Parameter tuning (scale_s)

Question

Parameter tuning (scale_s)

tengfeixue-victor opened this issue 2 years ago · comments

Thanks for your interesting work!

I have a few questions about parameter tuning. In my understanding, the "scale_s" can be taken as the reciprocal of temperature (tau) in the supervised contrastive learning paper (Khosla et al.), right?
In your code, you set the scale_s as 150, which seems to be very large. Any suggestions for selecting appropriate values of scale_s? You said "usually determined empirically" in your paper.
Also, should people still tune the temperature in your code? I feel it is better to set it as 1 and only tune scale_s.

Looking forward to your suggestion. Thanks!

ackbar03 · Answer 1 · Thu May 26 2022 17:16:47 GMT+0800 (China Standard Time)

hi victor,

Thanks for your comment and your interest in this work!

I have a few questions about parameter tuning. In my understanding, the "scale_s" can be taken as the reciprocal of temperature (tau) in the supervised contrastive learning paper (Khosla et al.), right?

You are right. And yes, you are also correct in that it is a bit tricky to determine. If I remember correctly I think Khosla or another work tried to provide some analysis on the tau parameter but there was no clean analytical relationship. The general idea I think was that it contributes somewhat to both the rate of learning and the sensitivity to differentiating positive and negative samples.

Any suggestions for selecting appropriate values of scale_s? You said "usually determined empirically" in your paper.

If I remember correctly, I used high levels of scale_s because higher levels of sensitivity to contrastive differentiation tends to help more for regression tasks.

As an example, if you have 10k training samples and the labels range between 1-100, you want your contrastive learning model to differentiate samples with labels 50 and 50.1 very well. Otherwise the usefulness to the model training will not be very high. However, setting scale_s too high will lead to numerical instability. If you have 100 training samples however, and the labels range between 1-100, the sensitivity probably does not need to be as high as your training labels tend to be more spread out.

For our experiments, the LVEF dataset had around 7k training samples with labels somewhere between 0-100% and we used scale_s = 150. For the BMD dataset, there was around 600 crops with labels between 0-1 and we used scale_s of 50.

Also, should people still tune the temperature (do you mean weight?) in your code? I feel it is better to set it as 1 and only tune scale_s.
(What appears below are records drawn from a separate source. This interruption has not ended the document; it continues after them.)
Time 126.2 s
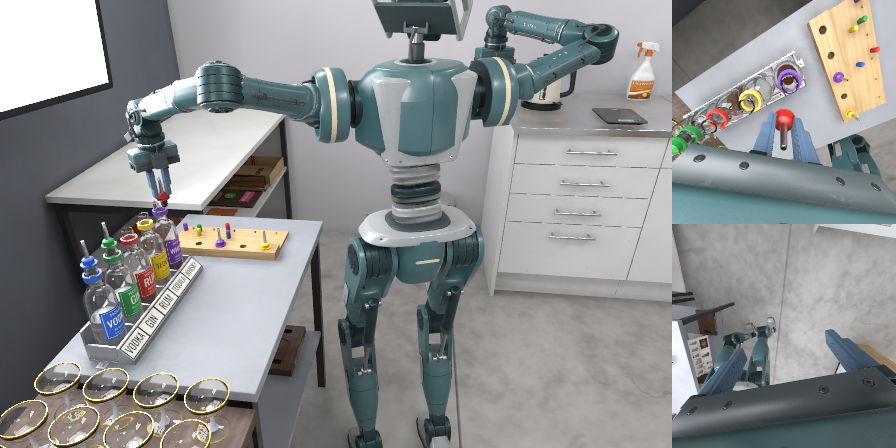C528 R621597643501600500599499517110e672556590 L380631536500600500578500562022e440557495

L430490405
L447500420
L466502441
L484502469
As mentioned above, scale_s tends to affect both training weight and sensitivity, so the two effects are not exactly the same. My suggestion would be to choose a scale_s value depending on your dataset size. If you have a large training sample size, you may want to use a larger scale_s. If you have a smaller sample, maybe a smaller scale_s. Hopefully the parameters I used may help guide a bit (150 for 7k training size, 50 for 600 training size). Then, you can experiment with different weight parameters and fine-tune the scale_s if you have time.

Unfortunately I did not have time to explore the temperature parameter in detail in my work but hopefully this helps somewhat.

Tengfei Xue · Answer 2 · Thu May 26 2022 23:47:48 GMT+0800 (China Standard Time)

Hi,

Wow, thanks so much for your detailed reply! That's very helpful. Appreciate it!

Scale_s (explained above) and the weight of contrastive loss (explained in your paper after Eq. 8) are two most important hyper-parameters for this method, right? The temperature can be tuned as well to see if it improves the results. In addition, learning rate, batch size, etc also matter for all the deep learning in general.

Looking forward to your suggestions. Thanks again!

Regards,
Tengfei

ackbar03 · Answer 3 · Mon May 30 2022 13:01:03 GMT+0800 (China Standard Time)

Scale_s (explained above) and the weight of contrastive loss (explained in your paper after Eq. 8) are two most important hyper-parameters for this method, right? The temperature can be tuned as well to see if it improves the results.

I'm not sure what you refer to by the temperature parameter. The scale_s parameter is basicall the inverse of the temperature parameter typically used in cross entropy. Otherwise, yes, scale_s and weight of contrastive loss is most important

In addition, learning rate, batch size, etc also matter for all the deep learning in general.

Yes, but this is true for any learning algorithm. You can follow the settings of whatever implementation you are trying to improve upon to avoid spending time fine-tuning.

Tengfei Xue · Answer 4 · Tue May 31 2022 06:14:44 GMT+0800 (China Standard Time)

Got it! Thanks so much for your explanation!